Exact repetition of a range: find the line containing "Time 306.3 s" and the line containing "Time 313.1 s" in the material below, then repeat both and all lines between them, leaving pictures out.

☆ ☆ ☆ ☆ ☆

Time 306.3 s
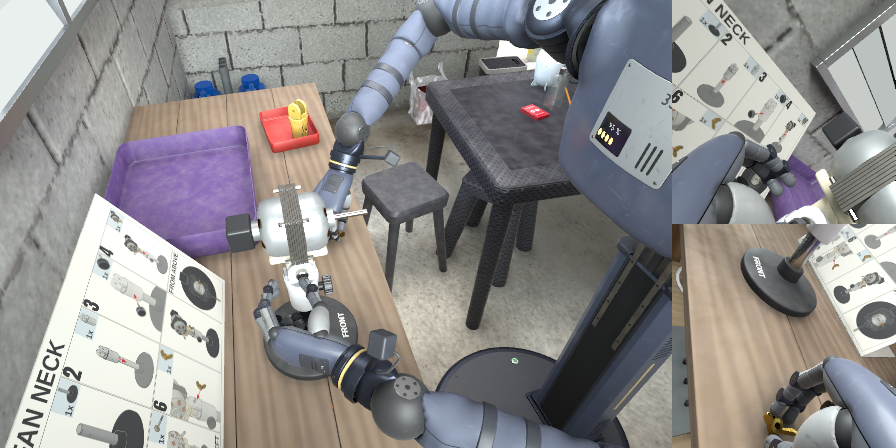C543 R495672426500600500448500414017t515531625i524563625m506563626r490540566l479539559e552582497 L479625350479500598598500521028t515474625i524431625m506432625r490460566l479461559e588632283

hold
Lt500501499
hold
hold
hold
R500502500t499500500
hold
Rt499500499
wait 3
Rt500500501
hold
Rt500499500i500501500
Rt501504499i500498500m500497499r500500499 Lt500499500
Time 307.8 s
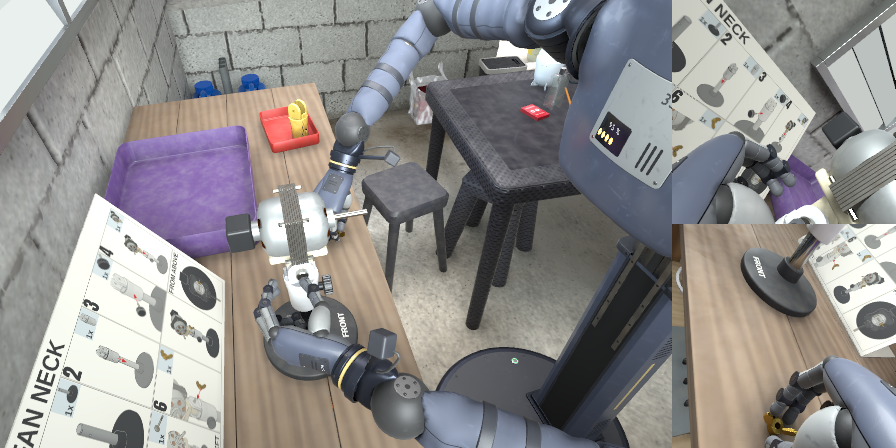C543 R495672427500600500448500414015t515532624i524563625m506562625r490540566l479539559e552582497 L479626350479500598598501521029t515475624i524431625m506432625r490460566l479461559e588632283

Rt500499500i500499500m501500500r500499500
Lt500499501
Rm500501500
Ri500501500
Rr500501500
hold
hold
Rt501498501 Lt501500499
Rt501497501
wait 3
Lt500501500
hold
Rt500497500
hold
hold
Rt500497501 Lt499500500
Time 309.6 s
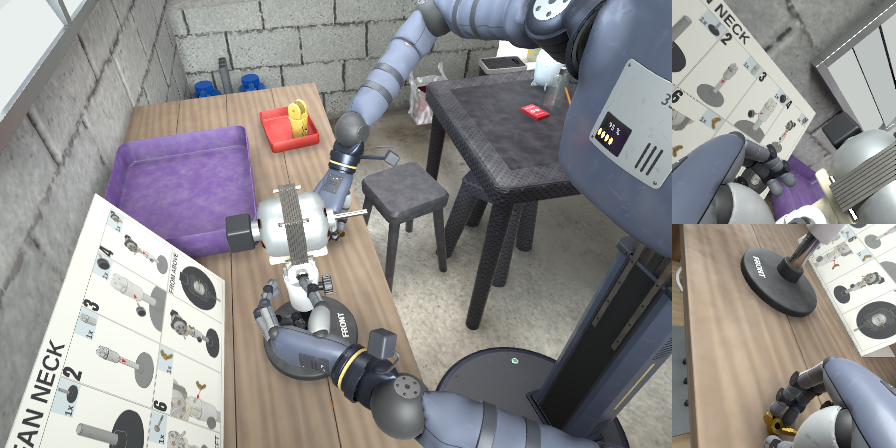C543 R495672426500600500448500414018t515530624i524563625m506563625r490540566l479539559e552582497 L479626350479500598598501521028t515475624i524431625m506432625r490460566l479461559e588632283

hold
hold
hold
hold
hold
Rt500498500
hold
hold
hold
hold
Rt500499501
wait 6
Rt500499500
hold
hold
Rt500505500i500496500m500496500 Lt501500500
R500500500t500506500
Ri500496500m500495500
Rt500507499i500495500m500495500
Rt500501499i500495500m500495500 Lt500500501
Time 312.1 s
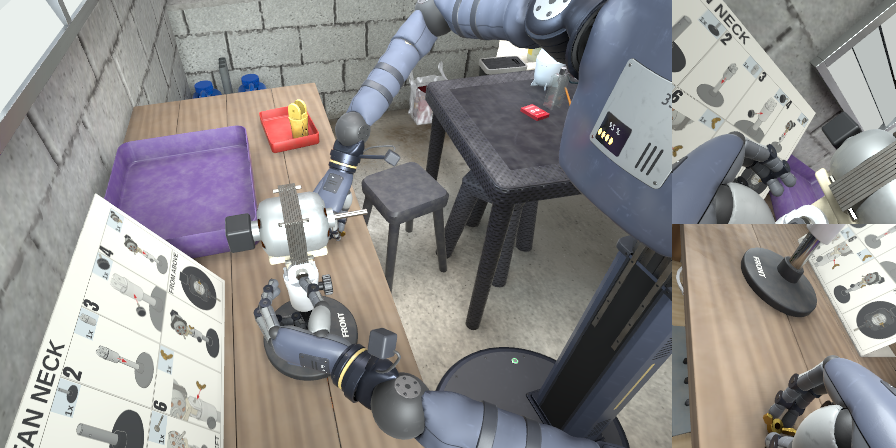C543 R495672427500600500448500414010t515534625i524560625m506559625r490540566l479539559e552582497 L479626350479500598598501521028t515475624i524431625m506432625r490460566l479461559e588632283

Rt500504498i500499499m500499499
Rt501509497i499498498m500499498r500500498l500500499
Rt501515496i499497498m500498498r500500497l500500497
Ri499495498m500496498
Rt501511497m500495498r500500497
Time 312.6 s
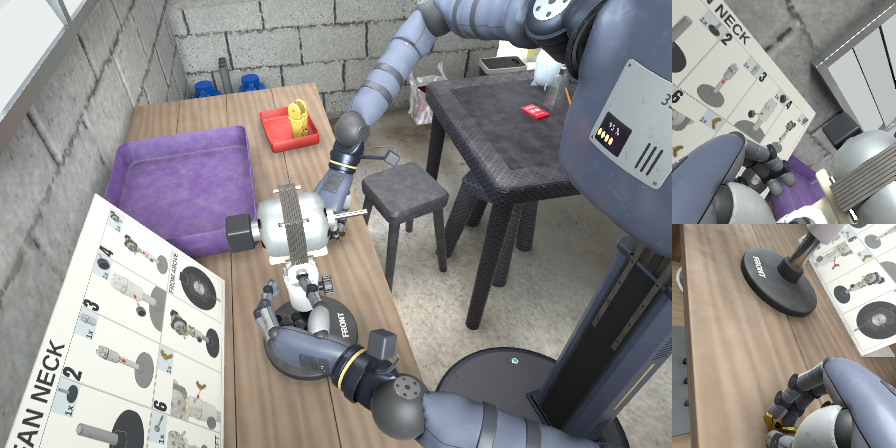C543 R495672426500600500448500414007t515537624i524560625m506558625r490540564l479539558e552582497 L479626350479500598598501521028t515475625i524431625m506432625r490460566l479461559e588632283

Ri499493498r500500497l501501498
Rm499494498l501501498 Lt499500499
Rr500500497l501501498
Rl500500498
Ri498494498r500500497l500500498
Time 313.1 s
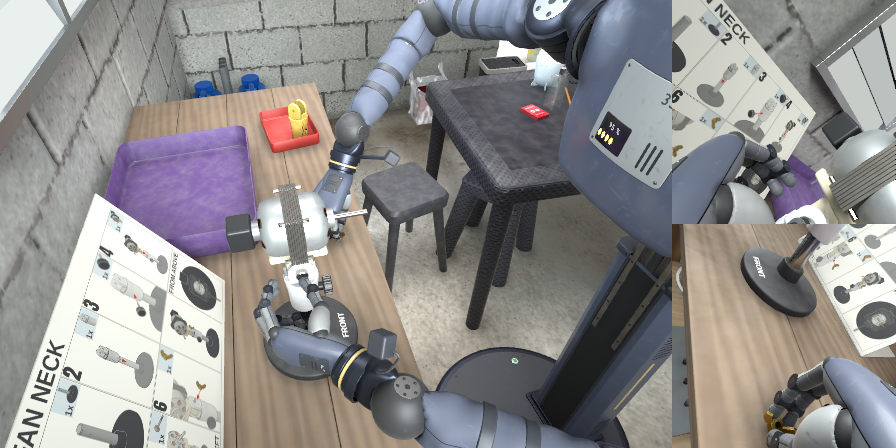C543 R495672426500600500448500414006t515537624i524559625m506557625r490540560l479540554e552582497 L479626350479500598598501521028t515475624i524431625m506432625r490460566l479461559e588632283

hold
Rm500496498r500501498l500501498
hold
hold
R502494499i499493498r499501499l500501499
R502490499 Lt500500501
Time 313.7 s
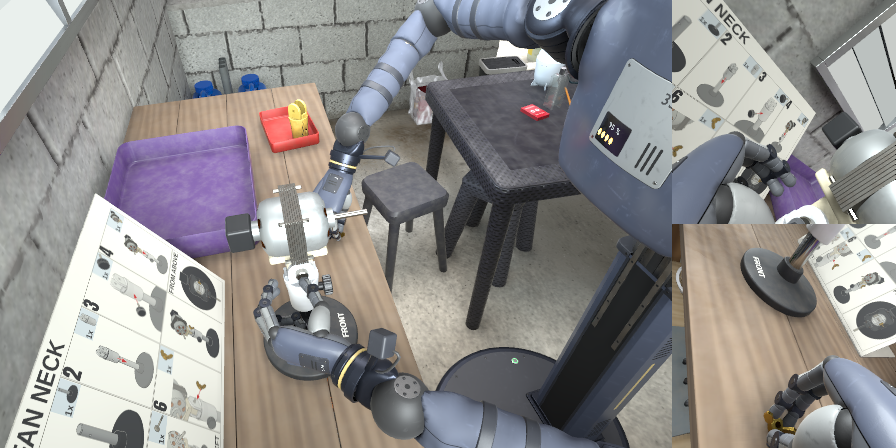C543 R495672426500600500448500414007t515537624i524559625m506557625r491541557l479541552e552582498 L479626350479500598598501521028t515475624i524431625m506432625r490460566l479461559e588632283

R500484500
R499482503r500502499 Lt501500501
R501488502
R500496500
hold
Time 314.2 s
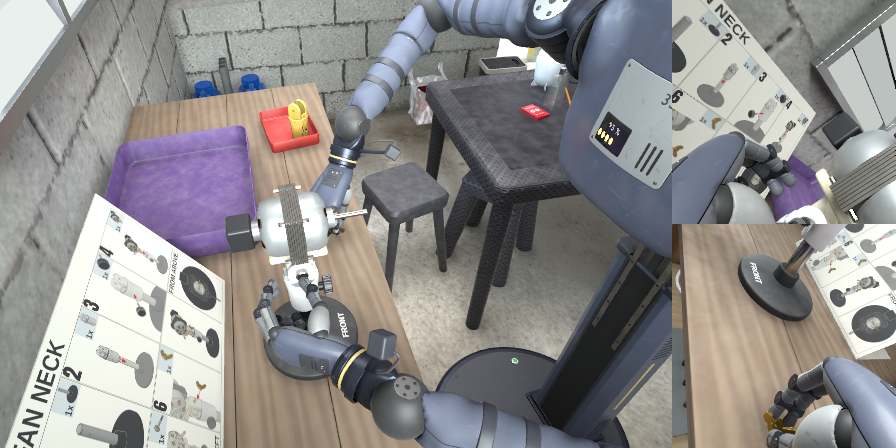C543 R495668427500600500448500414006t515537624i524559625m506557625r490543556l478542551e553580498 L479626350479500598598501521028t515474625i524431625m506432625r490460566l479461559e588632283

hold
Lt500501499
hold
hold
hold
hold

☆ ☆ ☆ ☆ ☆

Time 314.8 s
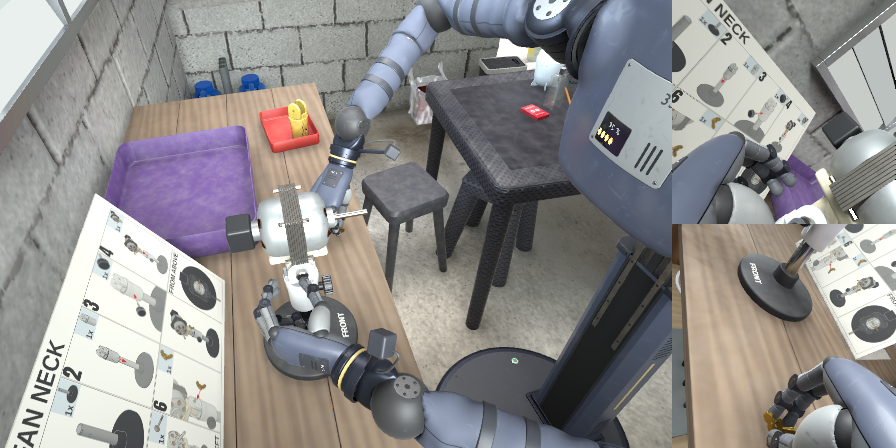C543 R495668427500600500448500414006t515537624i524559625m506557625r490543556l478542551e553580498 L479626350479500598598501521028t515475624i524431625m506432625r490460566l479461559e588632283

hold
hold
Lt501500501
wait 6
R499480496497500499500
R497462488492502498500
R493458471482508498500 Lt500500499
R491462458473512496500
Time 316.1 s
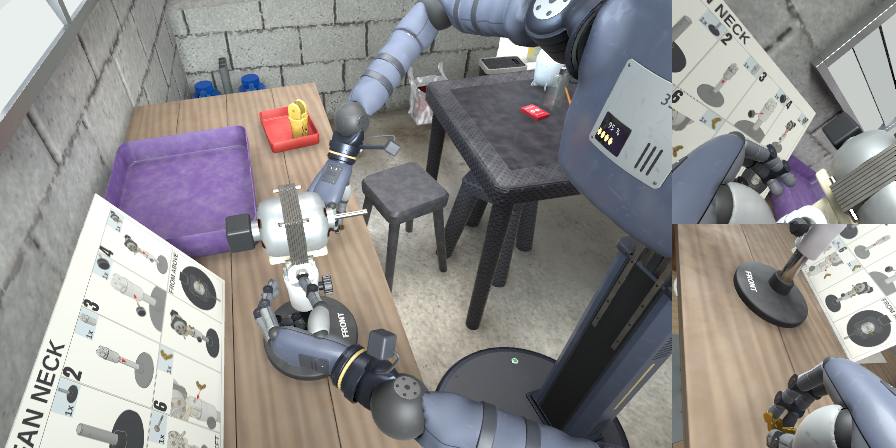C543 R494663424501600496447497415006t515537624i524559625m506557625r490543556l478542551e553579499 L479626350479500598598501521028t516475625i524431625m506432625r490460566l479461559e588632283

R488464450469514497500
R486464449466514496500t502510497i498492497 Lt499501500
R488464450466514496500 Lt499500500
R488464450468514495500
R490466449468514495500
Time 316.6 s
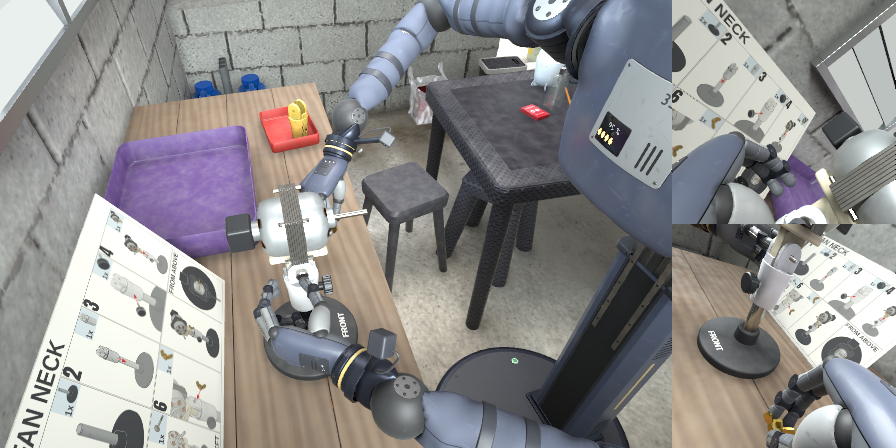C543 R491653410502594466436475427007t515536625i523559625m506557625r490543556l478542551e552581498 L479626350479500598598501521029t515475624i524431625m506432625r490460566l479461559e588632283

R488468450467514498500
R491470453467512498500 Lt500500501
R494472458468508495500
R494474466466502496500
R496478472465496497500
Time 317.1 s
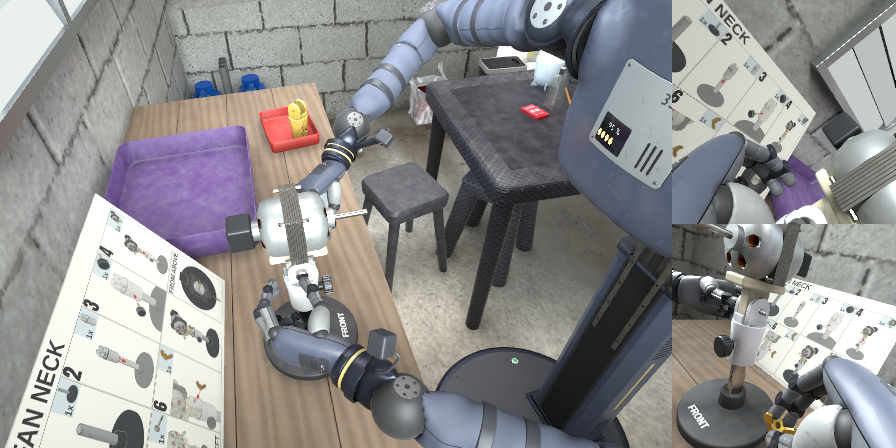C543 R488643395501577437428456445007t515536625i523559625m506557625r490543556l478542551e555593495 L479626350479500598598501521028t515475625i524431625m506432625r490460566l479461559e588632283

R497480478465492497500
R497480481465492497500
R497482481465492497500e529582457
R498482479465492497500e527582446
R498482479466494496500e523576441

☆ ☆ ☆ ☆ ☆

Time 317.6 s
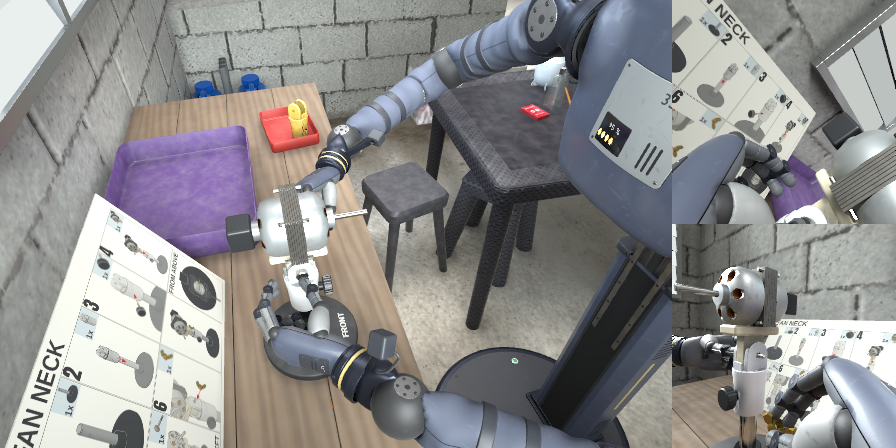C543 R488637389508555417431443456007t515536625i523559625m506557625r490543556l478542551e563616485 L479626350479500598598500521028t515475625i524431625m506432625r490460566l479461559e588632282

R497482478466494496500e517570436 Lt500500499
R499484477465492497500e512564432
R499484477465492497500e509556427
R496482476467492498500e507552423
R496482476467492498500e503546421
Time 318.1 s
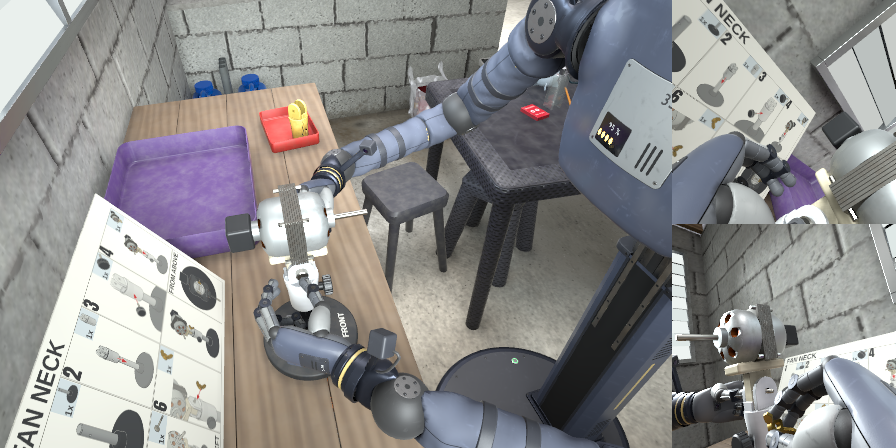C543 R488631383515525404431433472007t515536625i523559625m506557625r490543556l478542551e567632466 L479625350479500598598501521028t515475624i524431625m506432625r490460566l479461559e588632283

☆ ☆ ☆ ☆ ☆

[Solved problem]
Time 306.3 s
C543 R495672426500600500448500414017t515531625i524563625m506563626r490540566l479539559e552582497 L479625350479500598598500521028t515474625i524431625m506432625r490460566l479461559e588632283

hold
Lt500501499
hold
hold
hold
R500502500t499500500
hold
Rt499500499
wait 3
Rt500500501
hold
Rt500499500i500501500
Rt501504499i500498500m500497499r500500499 Lt500499500
Time 307.8 s
C543 R495672427500600500448500414015t515532624i524563625m506562625r490540566l479539559e552582497 L479626350479500598598501521029t515475624i524431625m506432625r490460566l479461559e588632283

Rt500499500i500499500m501500500r500499500
Lt500499501
Rm500501500
Ri500501500
Rr500501500
hold
hold
Rt501498501 Lt501500499
Rt501497501
wait 3
Lt500501500
hold
Rt500497500
hold
hold
Rt500497501 Lt499500500
Time 309.6 s
C543 R495672426500600500448500414018t515530624i524563625m506563625r490540566l479539559e552582497 L479626350479500598598501521028t515475624i524431625m506432625r490460566l479461559e588632283

hold
hold
hold
hold
hold
Rt500498500
hold
hold
hold
hold
Rt500499501
wait 6
Rt500499500
hold
hold
Rt500505500i500496500m500496500 Lt501500500
R500500500t500506500
Ri500496500m500495500
Rt500507499i500495500m500495500
Rt500501499i500495500m500495500 Lt500500501
Time 312.1 s
C543 R495672427500600500448500414010t515534625i524560625m506559625r490540566l479539559e552582497 L479626350479500598598501521028t515475624i524431625m506432625r490460566l479461559e588632283

Rt500504498i500499499m500499499
Rt501509497i499498498m500499498r500500498l500500499
Rt501515496i499497498m500498498r500500497l500500497
Ri499495498m500496498
Rt501511497m500495498r500500497
Time 312.6 s
C543 R495672426500600500448500414007t515537624i524560625m506558625r490540564l479539558e552582497 L479626350479500598598501521028t515475625i524431625m506432625r490460566l479461559e588632283

Ri499493498r500500497l501501498
Rm499494498l501501498 Lt499500499
Rr500500497l501501498
Rl500500498
Ri498494498r500500497l500500498
Time 313.1 s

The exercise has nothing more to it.